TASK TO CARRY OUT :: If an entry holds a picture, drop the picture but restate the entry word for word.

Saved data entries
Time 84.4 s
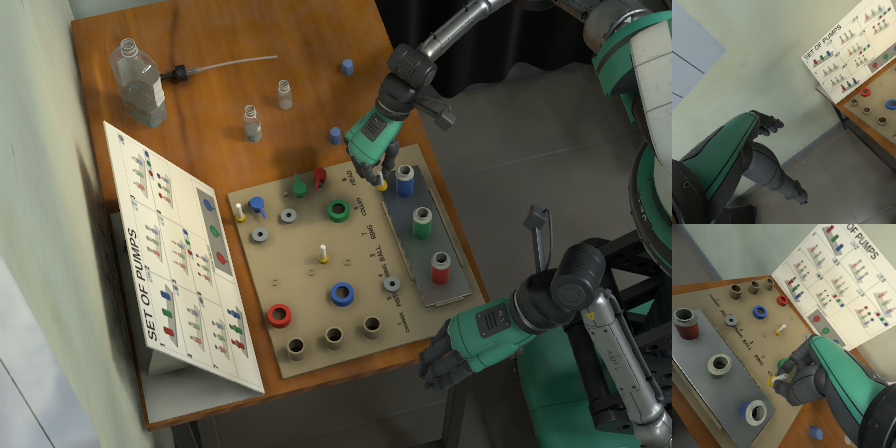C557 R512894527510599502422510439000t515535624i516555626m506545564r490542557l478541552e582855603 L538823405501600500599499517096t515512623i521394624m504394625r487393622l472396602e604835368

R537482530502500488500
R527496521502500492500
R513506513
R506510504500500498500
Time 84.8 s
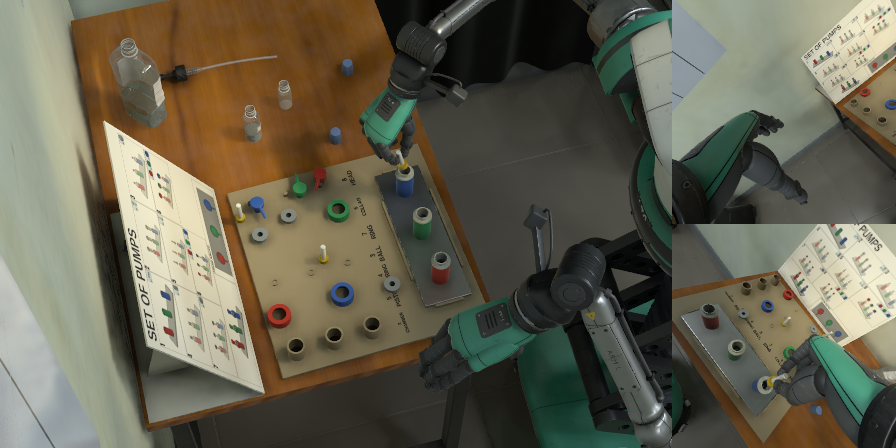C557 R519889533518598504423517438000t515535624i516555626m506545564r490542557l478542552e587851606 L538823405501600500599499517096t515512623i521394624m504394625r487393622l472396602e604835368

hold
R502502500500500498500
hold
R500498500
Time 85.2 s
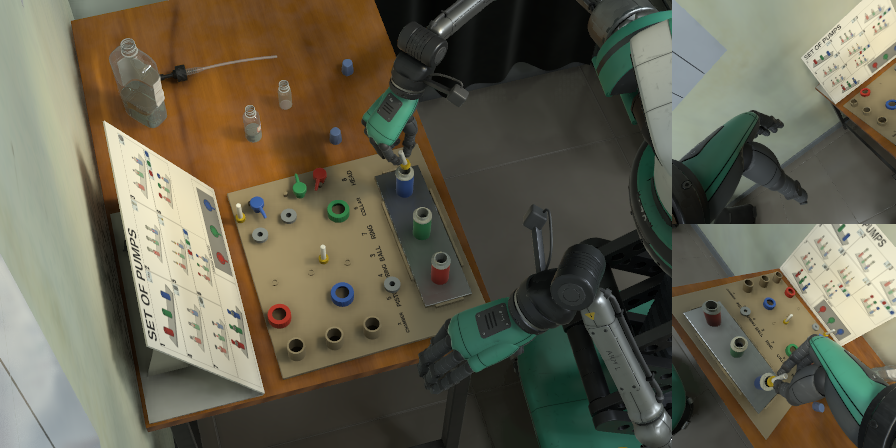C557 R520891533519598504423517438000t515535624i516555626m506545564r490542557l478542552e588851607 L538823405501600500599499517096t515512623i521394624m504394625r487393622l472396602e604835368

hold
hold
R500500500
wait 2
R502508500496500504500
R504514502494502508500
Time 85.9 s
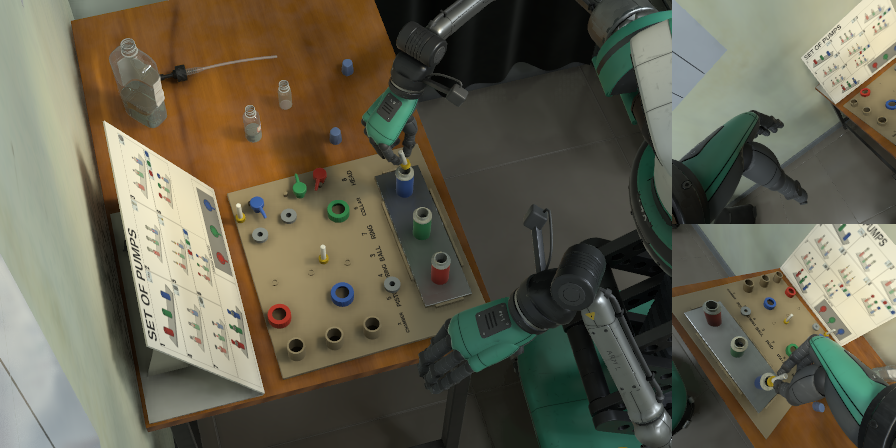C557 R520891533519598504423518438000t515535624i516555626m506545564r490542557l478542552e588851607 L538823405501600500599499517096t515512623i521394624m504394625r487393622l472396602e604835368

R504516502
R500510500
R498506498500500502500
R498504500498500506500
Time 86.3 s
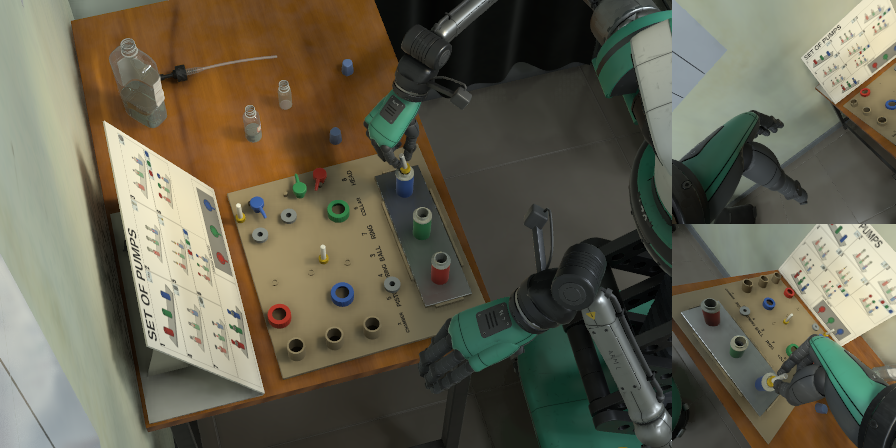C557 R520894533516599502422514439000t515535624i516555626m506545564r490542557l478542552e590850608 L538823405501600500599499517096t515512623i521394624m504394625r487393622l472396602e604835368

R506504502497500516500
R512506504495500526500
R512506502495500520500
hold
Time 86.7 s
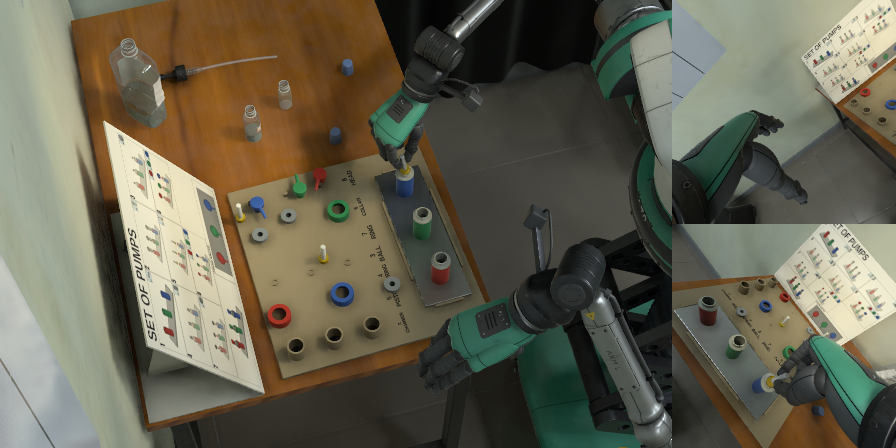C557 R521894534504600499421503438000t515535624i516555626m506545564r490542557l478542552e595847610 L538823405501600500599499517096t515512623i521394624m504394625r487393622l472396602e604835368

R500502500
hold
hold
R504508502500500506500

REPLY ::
Time 84.4 s
C557 R512894527510599502422510439000t515535624i516555626m506545564r490542557l478541552e582855603 L538823405501600500599499517096t515512623i521394624m504394625r487393622l472396602e604835368

R537482530502500488500
R527496521502500492500
R513506513
R506510504500500498500
Time 84.8 s
C557 R519889533518598504423517438000t515535624i516555626m506545564r490542557l478542552e587851606 L538823405501600500599499517096t515512623i521394624m504394625r487393622l472396602e604835368

hold
R502502500500500498500
hold
R500498500
Time 85.2 s
C557 R520891533519598504423517438000t515535624i516555626m506545564r490542557l478542552e588851607 L538823405501600500599499517096t515512623i521394624m504394625r487393622l472396602e604835368

hold
hold
R500500500
wait 2
R502508500496500504500
R504514502494502508500
Time 85.9 s
C557 R520891533519598504423518438000t515535624i516555626m506545564r490542557l478542552e588851607 L538823405501600500599499517096t515512623i521394624m504394625r487393622l472396602e604835368

R504516502
R500510500
R498506498500500502500
R498504500498500506500
Time 86.3 s
C557 R520894533516599502422514439000t515535624i516555626m506545564r490542557l478542552e590850608 L538823405501600500599499517096t515512623i521394624m504394625r487393622l472396602e604835368

R506504502497500516500
R512506504495500526500
R512506502495500520500
hold
Time 86.7 s
C557 R521894534504600499421503438000t515535624i516555626m506545564r490542557l478542552e595847610 L538823405501600500599499517096t515512623i521394624m504394625r487393622l472396602e604835368

R500502500
hold
hold
R504508502500500506500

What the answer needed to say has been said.